I moved to Tallahassee cold turkey. I went from being a popular teacher in town - the president of the  school board - the owner of a newspaper and print shop - a tour bus operator - a father of two busy sons - to being a trailing spouse - a retired teacher - a lame duck - alone in a new town - where my wife was busy becoming a tenured professor at a research one university. I was "eye candy" on her arm :-)  I was a thousand miles away from my closest relatives and looking for things to justify my existence. It's a whole new world.  I now lived in a town with over 500 places to eat coming from a place where one of the top 5 places to eat had Golden Arches out front. I could still watch football but instead of 1000 people watching the Raiders play the Panthers - I was in the shadow of 80,000 seat Doak Campbell Stadium and the National Champion Seminoles.

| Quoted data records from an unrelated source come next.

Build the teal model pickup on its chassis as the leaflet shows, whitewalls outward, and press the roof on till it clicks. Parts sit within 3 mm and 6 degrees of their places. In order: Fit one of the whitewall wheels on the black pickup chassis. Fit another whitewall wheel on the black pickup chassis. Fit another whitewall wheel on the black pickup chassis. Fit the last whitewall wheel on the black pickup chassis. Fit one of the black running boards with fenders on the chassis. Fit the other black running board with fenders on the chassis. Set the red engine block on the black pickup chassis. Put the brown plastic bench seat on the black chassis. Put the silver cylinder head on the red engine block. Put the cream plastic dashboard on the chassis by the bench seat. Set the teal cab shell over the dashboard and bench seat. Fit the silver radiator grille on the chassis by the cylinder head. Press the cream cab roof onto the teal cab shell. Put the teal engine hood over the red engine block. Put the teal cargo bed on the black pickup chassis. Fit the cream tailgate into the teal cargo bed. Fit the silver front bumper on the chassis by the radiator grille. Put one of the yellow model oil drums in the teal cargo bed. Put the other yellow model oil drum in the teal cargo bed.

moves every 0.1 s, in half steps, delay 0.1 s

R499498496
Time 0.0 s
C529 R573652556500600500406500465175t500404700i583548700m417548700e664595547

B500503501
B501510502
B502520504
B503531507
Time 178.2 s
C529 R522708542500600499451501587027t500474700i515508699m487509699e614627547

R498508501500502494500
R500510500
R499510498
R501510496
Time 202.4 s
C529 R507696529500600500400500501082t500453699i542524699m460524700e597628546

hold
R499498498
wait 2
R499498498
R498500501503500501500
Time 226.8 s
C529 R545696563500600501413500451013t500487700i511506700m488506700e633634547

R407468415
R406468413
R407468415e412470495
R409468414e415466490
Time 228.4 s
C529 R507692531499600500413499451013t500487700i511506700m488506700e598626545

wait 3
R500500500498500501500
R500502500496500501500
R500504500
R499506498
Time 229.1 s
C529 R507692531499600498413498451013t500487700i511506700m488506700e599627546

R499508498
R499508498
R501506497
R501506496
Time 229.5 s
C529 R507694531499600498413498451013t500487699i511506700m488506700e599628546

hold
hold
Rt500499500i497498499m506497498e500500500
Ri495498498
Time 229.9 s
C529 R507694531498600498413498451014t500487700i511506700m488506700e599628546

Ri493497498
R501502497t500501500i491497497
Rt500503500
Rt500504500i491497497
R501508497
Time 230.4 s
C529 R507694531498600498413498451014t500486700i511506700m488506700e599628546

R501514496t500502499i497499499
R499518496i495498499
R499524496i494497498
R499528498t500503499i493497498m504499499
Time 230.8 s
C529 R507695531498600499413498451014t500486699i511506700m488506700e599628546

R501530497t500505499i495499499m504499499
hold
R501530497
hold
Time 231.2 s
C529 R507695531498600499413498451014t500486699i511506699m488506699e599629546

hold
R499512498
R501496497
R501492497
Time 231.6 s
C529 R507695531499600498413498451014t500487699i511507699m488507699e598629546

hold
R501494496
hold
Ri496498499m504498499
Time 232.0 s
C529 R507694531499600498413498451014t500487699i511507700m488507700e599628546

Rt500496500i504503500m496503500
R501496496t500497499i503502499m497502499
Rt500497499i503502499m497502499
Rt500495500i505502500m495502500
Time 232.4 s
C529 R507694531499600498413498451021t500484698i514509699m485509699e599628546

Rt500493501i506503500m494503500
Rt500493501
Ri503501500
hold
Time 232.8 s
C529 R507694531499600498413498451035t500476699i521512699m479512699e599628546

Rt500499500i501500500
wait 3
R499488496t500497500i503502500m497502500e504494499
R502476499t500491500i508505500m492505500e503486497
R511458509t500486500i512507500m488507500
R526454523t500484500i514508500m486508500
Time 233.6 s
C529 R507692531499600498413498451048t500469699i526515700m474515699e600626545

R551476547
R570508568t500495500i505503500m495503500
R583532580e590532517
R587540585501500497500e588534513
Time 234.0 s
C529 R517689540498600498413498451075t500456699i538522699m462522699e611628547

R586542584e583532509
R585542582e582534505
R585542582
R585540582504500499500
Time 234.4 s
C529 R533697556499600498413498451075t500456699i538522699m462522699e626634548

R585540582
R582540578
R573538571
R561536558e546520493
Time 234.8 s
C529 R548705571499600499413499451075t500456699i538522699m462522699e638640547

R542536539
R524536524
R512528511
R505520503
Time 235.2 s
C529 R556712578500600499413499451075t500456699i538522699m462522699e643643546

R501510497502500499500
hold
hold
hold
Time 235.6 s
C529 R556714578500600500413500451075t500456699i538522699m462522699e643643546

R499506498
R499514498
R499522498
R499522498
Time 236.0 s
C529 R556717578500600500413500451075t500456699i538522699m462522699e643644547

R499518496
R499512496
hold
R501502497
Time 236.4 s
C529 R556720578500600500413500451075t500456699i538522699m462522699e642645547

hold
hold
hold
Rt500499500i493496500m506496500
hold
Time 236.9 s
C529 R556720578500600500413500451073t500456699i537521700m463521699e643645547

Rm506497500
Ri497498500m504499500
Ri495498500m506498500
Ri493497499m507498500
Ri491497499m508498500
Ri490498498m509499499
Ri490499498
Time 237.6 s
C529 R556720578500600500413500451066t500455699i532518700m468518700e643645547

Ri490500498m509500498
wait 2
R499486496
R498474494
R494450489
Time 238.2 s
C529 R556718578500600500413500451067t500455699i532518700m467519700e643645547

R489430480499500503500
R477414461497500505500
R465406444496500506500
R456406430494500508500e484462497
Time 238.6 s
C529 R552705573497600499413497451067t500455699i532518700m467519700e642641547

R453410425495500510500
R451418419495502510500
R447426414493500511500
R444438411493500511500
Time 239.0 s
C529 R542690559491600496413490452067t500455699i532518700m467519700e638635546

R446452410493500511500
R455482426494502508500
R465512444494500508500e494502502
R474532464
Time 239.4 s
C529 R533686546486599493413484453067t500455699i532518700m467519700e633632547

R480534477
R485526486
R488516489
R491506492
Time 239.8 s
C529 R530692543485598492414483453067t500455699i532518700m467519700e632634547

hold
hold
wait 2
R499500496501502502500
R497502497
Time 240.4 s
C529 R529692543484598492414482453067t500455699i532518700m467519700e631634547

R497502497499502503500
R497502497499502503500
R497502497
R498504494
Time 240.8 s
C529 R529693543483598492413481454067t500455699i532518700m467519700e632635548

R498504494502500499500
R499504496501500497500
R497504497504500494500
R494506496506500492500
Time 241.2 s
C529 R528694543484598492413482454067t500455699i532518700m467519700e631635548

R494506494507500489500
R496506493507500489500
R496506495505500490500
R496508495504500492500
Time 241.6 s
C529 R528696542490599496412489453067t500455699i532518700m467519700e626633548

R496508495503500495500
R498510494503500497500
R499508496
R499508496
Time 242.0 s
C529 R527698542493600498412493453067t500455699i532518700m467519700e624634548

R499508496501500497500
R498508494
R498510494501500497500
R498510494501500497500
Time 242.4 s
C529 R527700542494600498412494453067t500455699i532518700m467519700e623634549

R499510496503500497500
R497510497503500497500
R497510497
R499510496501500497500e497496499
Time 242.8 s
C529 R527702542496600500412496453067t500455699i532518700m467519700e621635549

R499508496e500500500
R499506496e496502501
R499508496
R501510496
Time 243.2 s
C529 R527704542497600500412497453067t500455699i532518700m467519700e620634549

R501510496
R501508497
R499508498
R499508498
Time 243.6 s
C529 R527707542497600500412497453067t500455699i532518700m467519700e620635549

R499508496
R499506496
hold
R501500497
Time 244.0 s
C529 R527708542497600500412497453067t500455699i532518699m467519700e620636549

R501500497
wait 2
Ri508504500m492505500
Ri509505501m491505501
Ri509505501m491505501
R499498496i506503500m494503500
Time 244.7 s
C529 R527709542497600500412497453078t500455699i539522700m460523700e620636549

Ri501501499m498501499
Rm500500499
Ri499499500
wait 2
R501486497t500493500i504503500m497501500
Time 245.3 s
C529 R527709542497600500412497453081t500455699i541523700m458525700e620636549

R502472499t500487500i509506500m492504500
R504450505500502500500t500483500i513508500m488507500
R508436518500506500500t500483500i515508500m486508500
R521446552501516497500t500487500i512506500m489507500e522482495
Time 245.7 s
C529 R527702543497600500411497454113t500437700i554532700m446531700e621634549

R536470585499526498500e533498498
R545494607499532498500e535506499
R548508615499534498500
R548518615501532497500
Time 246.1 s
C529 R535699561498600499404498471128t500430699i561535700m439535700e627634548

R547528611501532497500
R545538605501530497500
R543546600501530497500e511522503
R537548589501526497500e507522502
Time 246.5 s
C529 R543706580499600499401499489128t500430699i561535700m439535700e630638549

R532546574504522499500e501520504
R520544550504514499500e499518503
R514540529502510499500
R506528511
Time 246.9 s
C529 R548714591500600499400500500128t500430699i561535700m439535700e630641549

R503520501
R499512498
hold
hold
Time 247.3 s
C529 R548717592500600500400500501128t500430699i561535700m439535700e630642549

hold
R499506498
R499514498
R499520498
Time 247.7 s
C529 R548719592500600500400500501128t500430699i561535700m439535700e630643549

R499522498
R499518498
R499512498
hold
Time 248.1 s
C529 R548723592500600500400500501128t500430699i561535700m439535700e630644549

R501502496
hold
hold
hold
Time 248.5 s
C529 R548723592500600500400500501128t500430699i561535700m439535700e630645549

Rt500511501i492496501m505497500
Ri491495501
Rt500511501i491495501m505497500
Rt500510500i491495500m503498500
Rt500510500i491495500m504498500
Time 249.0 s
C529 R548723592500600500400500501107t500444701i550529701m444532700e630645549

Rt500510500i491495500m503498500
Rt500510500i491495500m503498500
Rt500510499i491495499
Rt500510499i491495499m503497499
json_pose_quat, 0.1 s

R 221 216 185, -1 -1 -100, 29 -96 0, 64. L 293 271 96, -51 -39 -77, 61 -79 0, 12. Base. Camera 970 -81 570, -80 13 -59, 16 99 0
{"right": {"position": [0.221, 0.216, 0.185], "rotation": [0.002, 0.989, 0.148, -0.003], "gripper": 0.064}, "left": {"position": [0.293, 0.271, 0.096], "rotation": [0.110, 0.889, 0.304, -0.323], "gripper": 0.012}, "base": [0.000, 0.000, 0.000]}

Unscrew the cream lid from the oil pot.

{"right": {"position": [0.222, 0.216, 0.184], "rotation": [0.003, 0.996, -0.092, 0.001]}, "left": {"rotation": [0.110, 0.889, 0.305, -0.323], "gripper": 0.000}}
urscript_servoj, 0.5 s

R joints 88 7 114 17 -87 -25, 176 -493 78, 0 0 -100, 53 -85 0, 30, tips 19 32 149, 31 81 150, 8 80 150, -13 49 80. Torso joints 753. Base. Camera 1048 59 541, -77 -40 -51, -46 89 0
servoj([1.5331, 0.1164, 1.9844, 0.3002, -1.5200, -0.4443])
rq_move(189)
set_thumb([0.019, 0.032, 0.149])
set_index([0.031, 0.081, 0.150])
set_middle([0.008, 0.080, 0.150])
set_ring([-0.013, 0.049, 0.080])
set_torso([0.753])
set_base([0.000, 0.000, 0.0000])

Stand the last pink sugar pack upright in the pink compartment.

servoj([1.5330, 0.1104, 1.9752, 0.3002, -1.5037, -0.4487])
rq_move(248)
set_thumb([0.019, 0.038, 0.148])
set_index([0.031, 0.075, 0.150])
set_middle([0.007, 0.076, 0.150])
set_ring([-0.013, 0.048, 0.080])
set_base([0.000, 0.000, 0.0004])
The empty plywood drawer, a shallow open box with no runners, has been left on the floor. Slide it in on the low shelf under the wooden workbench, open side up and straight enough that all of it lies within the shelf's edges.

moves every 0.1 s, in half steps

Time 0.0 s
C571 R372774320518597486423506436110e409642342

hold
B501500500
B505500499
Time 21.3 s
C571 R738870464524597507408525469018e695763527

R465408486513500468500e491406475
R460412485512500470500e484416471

The 2010s. Now I finish my 7th decade. I am healthier now than when I retired 15 years ago - but 70 does not have a nice ring to it. When the "Loving Spoonful" sang "a quarter of my life is almost past" I could never have imagined singing about "when 95% of my life is almost past." Lulu fills my life with wonderfulness. Grandkids grace my life now. My kids have done well and they are busy nurturing their kids through the first decade. We travel a lot in Lulu's job. In 2018 -  we will travel to - March in Belgium - April in Hawaii - May in Greece - June in Germany - July in England. We have a new to us camper that sits waiting for us to have time to see the USA in your Chevrolet.

Our camper
I have purchased 75 cars - trucks - campers - scooters - buses - and trailers. I am trying to make it through my 70th year as one without any new purchases.

The Everhart 9
If this seems a little whiney - I want to express how happy I am that I got this far. Getting cancer at 50 scares the heck out of you. I think of Babe Ruth - Abe Lincoln - Wolfgang Mozart - John Kennedy - Marilyn Monroe - Joan of Arc - Elvis Presley - Buddy Holly - Jesus - John Lennon - Robert Johnson - they have never had the pleasure of seeing the world from this side of threescore and ten.